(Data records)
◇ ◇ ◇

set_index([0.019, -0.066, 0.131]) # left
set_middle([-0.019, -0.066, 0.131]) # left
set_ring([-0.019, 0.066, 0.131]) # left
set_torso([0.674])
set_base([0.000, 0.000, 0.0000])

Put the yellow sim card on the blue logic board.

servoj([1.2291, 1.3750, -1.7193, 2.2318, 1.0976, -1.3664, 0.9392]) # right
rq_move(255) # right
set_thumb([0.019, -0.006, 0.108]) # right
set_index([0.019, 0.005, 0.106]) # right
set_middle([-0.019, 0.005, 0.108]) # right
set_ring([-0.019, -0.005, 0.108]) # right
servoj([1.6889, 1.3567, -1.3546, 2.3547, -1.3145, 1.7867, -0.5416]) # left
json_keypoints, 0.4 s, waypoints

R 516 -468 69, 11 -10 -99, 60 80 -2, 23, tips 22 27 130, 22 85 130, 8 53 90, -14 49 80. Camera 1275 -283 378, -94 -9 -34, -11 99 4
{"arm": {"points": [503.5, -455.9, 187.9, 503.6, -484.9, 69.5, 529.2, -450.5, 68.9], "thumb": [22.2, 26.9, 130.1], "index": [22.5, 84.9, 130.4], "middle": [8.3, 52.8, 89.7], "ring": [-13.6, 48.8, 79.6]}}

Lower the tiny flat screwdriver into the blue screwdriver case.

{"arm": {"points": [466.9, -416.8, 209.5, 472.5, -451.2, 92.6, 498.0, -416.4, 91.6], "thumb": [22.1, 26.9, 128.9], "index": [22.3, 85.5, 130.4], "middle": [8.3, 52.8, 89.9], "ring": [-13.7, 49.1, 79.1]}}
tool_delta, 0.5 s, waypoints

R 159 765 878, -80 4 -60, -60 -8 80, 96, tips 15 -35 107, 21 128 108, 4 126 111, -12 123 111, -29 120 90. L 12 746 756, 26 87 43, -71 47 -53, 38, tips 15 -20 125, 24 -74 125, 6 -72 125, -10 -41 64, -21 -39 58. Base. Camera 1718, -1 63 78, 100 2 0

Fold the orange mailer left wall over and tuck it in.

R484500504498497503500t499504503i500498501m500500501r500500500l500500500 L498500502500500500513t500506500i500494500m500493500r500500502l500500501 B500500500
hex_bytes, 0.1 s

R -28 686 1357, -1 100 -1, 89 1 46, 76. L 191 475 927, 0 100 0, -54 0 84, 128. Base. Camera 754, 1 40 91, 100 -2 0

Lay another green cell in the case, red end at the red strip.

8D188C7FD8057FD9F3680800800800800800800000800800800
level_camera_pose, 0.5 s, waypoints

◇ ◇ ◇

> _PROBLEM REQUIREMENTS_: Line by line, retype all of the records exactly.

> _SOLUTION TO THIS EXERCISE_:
set_index([0.019, -0.066, 0.131]) # left
set_middle([-0.019, -0.066, 0.131]) # left
set_ring([-0.019, 0.066, 0.131]) # left
set_torso([0.674])
set_base([0.000, 0.000, 0.0000])

Put the yellow sim card on the blue logic board.

servoj([1.2291, 1.3750, -1.7193, 2.2318, 1.0976, -1.3664, 0.9392]) # right
rq_move(255) # right
set_thumb([0.019, -0.006, 0.108]) # right
set_index([0.019, 0.005, 0.106]) # right
set_middle([-0.019, 0.005, 0.108]) # right
set_ring([-0.019, -0.005, 0.108]) # right
servoj([1.6889, 1.3567, -1.3546, 2.3547, -1.3145, 1.7867, -0.5416]) # left
json_keypoints, 0.4 s, waypoints

R 516 -468 69, 11 -10 -99, 60 80 -2, 23, tips 22 27 130, 22 85 130, 8 53 90, -14 49 80. Camera 1275 -283 378, -94 -9 -34, -11 99 4
{"arm": {"points": [503.5, -455.9, 187.9, 503.6, -484.9, 69.5, 529.2, -450.5, 68.9], "thumb": [22.2, 26.9, 130.1], "index": [22.5, 84.9, 130.4], "middle": [8.3, 52.8, 89.7], "ring": [-13.6, 48.8, 79.6]}}

Lower the tiny flat screwdriver into the blue screwdriver case.

{"arm": {"points": [466.9, -416.8, 209.5, 472.5, -451.2, 92.6, 498.0, -416.4, 91.6], "thumb": [22.1, 26.9, 128.9], "index": [22.3, 85.5, 130.4], "middle": [8.3, 52.8, 89.9], "ring": [-13.7, 49.1, 79.1]}}
tool_delta, 0.5 s, waypoints

R 159 765 878, -80 4 -60, -60 -8 80, 96, tips 15 -35 107, 21 128 108, 4 126 111, -12 123 111, -29 120 90. L 12 746 756, 26 87 43, -71 47 -53, 38, tips 15 -20 125, 24 -74 125, 6 -72 125, -10 -41 64, -21 -39 58. Base. Camera 1718, -1 63 78, 100 2 0

Fold the orange mailer left wall over and tuck it in.

R484500504498497503500t499504503i500498501m500500501r500500500l500500500 L498500502500500500513t500506500i500494500m500493500r500500502l500500501 B500500500
hex_bytes, 0.1 s

R -28 686 1357, -1 100 -1, 89 1 46, 76. L 191 475 927, 0 100 0, -54 0 84, 128. Base. Camera 754, 1 40 91, 100 -2 0

Lay another green cell in the case, red end at the red strip.

8D188C7FD8057FD9F3680800800800800800800000800800800
level_camera_pose, 0.5 s, waypoints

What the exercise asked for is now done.